In total, $335,000 of the contract was paid to HEF.
According to Ibac, the quality of the training was poor. But another adviser in the new health minister’s office, on occasion at the request of a senior adviser in the PPO, “dissuaded DHHS from taking steps to terminate the contract” in 2019 and 2020.
Ibac also examined a $2.2m election commitment made by the premier and Hennessy on 23 October 2018 to train 1,000 frontline health workers in partnership with the HWU.
Asmar stood alongside them at the press conference and understood the announcement to mean that HEF would deliver the training, Ibac said.
Mikakos, however, decided to go through a competitive procurement process, telling Ibac “things had not been going well with the other contract”.
She told Ibac that Asmar had “complained to the premier’s office that other unions were receiving significant election commitments and she felt her union hadn’t”.
“[Staff] would move heaven and earth to keep the union movement happy … You just need to look at all of our EBA outcomes,” Mikakos told the inquiry.

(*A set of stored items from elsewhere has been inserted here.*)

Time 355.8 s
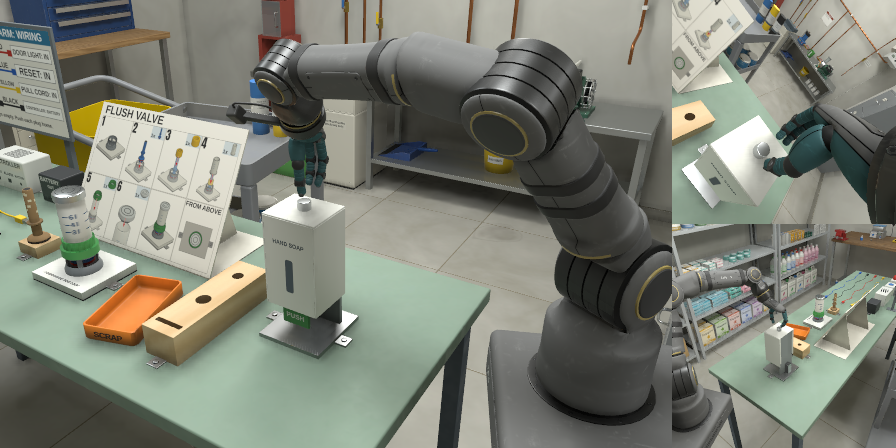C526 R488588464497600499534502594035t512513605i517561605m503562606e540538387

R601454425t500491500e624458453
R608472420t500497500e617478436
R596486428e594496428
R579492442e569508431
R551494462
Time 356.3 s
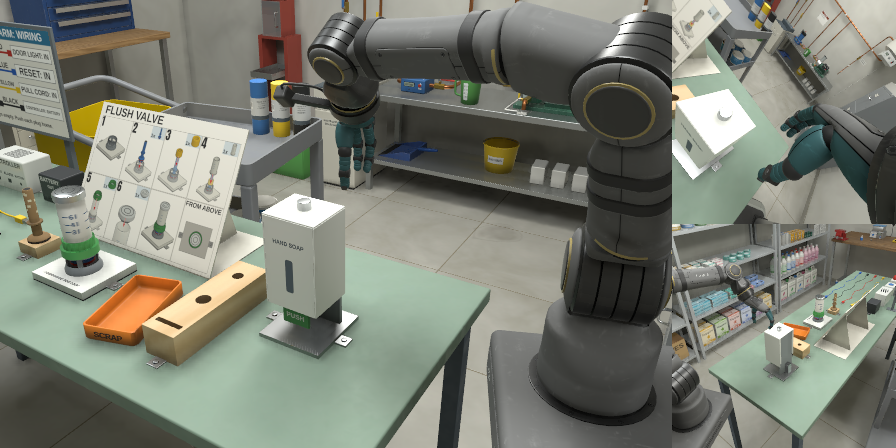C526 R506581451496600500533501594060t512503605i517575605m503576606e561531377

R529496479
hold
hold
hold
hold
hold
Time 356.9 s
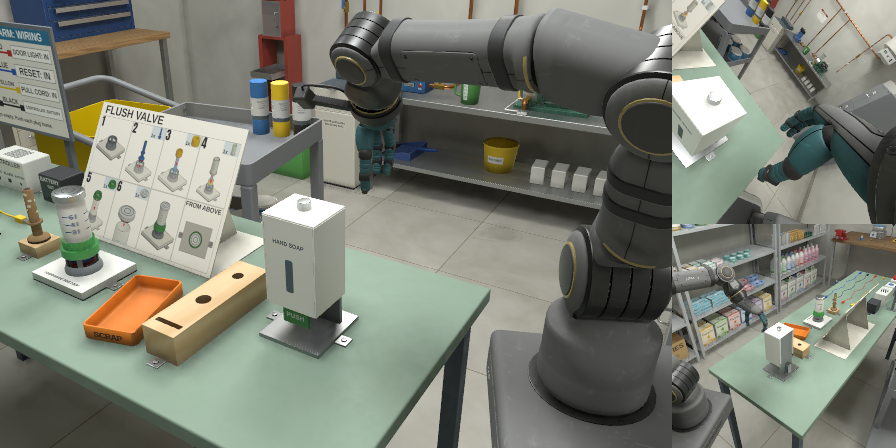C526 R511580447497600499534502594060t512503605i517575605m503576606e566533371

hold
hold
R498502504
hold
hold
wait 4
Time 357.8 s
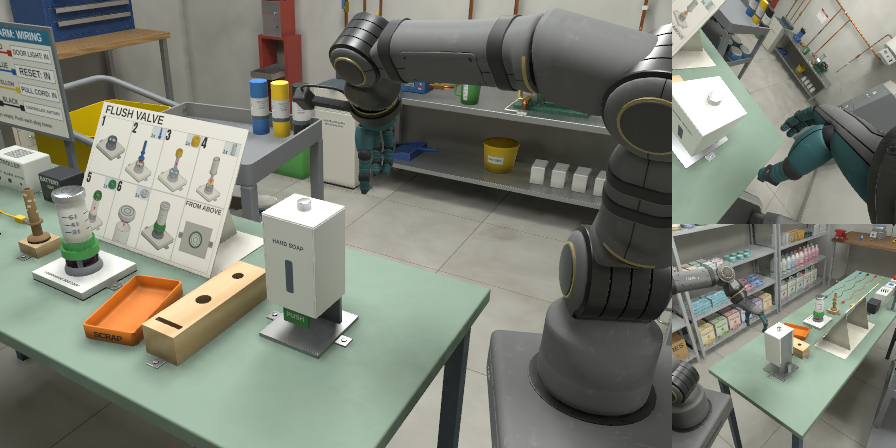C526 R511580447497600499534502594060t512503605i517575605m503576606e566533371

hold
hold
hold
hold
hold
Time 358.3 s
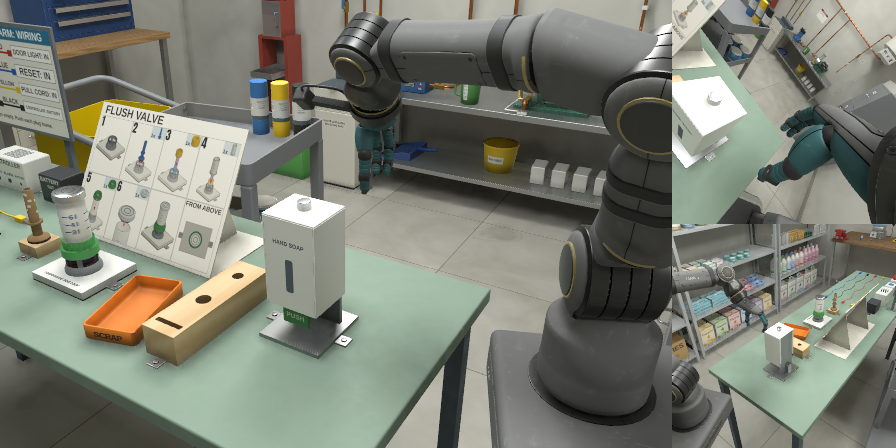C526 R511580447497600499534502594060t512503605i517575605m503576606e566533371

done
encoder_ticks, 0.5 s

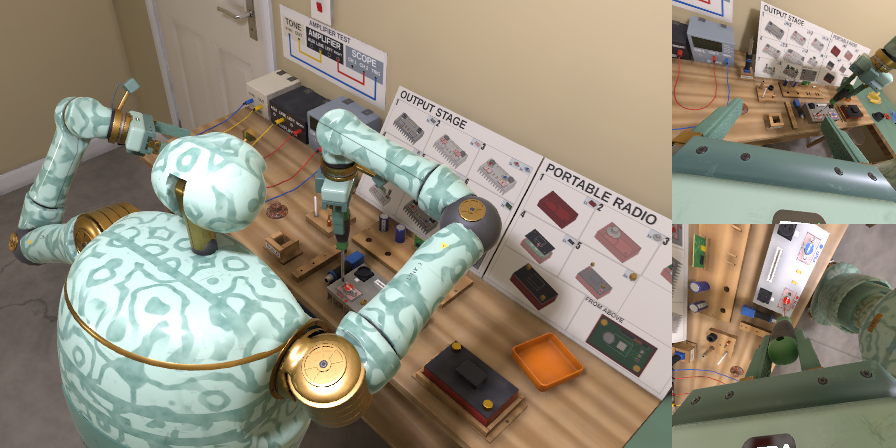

Andrews contested this in his evidence, saying the HWU’s influence on “the political fortunes of [his] government was miniscule [sic]” and denied knowledge of his adviser’s role in the saga.
Hennessy and Mikakos told Ibac they were not aware of the circumstances surrounding the HWU’s successful application for funding.
Hennessy did not contest the 2022 state election, while Mikakos resigned in September 2020 in the wake of the government’s hotel quarantine scandal.
Ibac made 17 recommendations, including allowing advisers to be called before parliamentary committees to make their roles more transparent.
A separate investigation by the Victorian ombudsman into the politicisation of the public service is also under way.